Sometimes that’s all it takes.
I have some really great friends. Two in particular come to mind, both writers, both having written fiction, nonfiction, and poetry. Good people. They’ve experienced challenges in their lives, like the rest of us, but both contain a generosity of spirit that allows them to nurture someone else who’s hurting even in the midst of their own travails. They’re an inspiration to all who meet them, and if I manage to return even a bit of the kindness they’ve given me, I will do it without question or reservation.
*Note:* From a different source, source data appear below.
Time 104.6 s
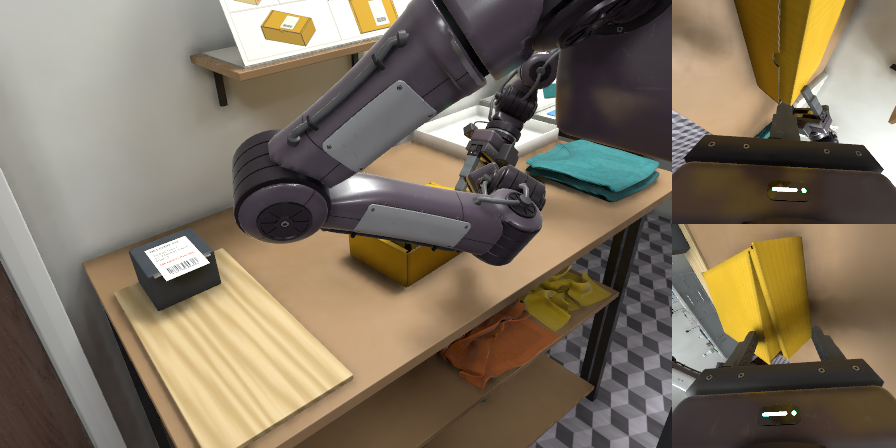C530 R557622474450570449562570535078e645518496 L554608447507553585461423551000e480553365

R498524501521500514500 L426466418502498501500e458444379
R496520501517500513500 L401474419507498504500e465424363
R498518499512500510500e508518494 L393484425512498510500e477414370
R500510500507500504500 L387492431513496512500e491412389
At any rate, I’ve written here about the effect the past couple of years has had on my ability to write. A lot of people rallied round and rah-rah’d, assuring me that I’d come out of the malaise, that my words were waiting and I just needed to knuckle down and try (as though I hadn’t), but these two particular friends built a nest of eider around me; not to protect me from life’s hard knocks (nothing does that), but to give me space to hurt and mourn, because that’s what I was doing – mourning not only the loved ones lost, but the cherished occupation I could no longer access. These friends were gentle and encouraging, and when the time was right (notice of open submissions to Tupelo Quarterly) they encouraged (not nagged) and put on just the right amount of pressure.
Yes, I must have been ready for it, otherwise no amount of encouragement would have made me submit somewhere I didn’t want to, or didn’t feel I ought. And though this submission comes with a bit of uncertainty, well, hell, don’t they all? We never know when we’re going to be published. (At least most of us don’t.) So, yeah, the girl has picked up the gauntlet again…with a sense of relief I can’t quite express.
But as for these friends — John and Shifra — you’re lifesavers and I love you.